Intratumoral therapy increases response to checkpoint inhibitor for melanoma
The phase 2 registration trial designed to evaluate ImmunoPulse IL-12 in combination with pembrolizumab for unresectable metastatic melanoma showed an increase in response rates among patients who were not expected to respond to anti–PD-1 therapy alone.
ImmunoPulse IL-12 (OncoSec Medical) is an intratumoral immunotherapy platform that delivers DNA-based interleukin-12.
The single-arm, open-label trial evaluated the combination of ImmunoPulse IL-12 with pembrolizumab (Keytruda, Merck), a PD-1 checkpoint inhibitor, in patients with stage III/IV melanoma who had a low likelihood of responding to an anti–PD-1 therapy based on their tumor biomarkers (CD8–positive tumor infiltrating lymphocytes < 22% PD-1hiCTLA-4+).

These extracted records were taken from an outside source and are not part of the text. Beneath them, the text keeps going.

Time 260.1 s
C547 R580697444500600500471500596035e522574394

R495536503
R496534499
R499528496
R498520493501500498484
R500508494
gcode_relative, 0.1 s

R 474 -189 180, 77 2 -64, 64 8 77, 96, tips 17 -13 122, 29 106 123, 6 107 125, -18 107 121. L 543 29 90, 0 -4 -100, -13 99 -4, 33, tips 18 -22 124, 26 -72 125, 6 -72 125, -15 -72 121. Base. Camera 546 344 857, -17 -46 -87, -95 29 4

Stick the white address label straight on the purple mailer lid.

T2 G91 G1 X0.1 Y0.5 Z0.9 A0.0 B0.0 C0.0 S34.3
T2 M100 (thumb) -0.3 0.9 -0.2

Key endpoints included best overall response rate, safety and tolerability, duration of response, 24-week landmark PFS, median PFS and OS.
Patients treated with the combination demonstrated an ORR of 43% at 24 weeks and best ORR of 48%.
In total, 24% of patients achieved complete response, 19% had partial response and 9% demonstrated stable disease, for a total disease control rate of 52%.
The combination demonstrated a favorable safety profile and was well tolerated.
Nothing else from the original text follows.